Enhanced Security Monitoring
Enhanced Security Monitoring provides an enhanced disk image (a CIS-hardened Ubuntu Advantage AMI) and additional security monitoring agents that generate logs that you can review. Two of the monitor agents run on compute resources (cluster workers) in your workspace’s Classic data plane in your AWS account. This applies to clusters for notebooks and jobs, as well as disk images that are used for pro or classic SQL warehouses.

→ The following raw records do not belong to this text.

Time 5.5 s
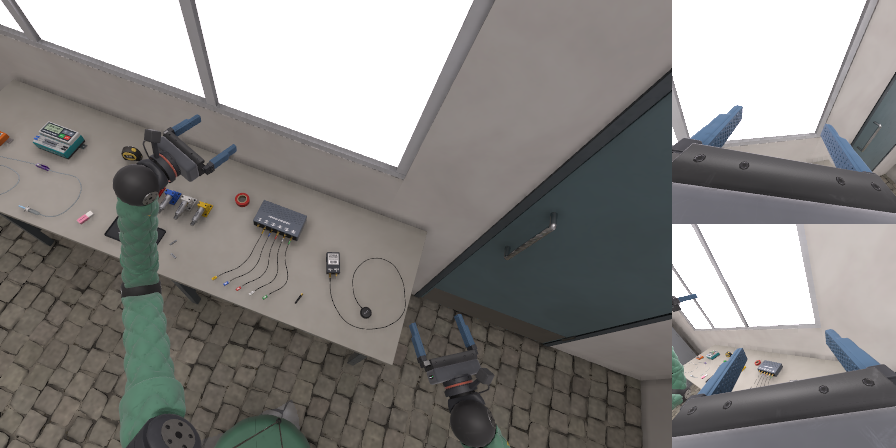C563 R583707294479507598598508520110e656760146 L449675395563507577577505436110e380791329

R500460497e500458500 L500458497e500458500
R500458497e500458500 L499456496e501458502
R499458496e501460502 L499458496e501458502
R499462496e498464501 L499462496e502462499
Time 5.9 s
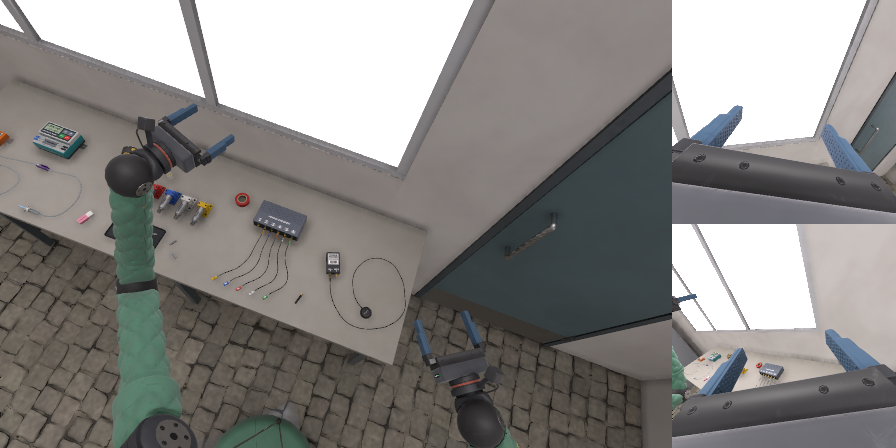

The data plane enhancements that are discussed in this document apply only to the Classic data plane in your AWS account. The additional security controls and monitoring do not apply to serverless compute, which runs compute resources in the serverless data plane in your Databricks account. For example, these new controls apply to pro and classic SQL warehouses, but do not apply to serverless SQL warehouses.
Requirements
Your Databricks workspace is on the E2 version of the platform.
Your Databricks workspace is on the Enterprise tier.
Enable Databricks Enhanced Security Monitoring
Contact your Databricks representative to request that Databricks enable the feature for your workspace.
Wait for confirmation that it is enabled for your workspace.
Terminate all compute resources in the workspace, such as clusters and SQL warehouses.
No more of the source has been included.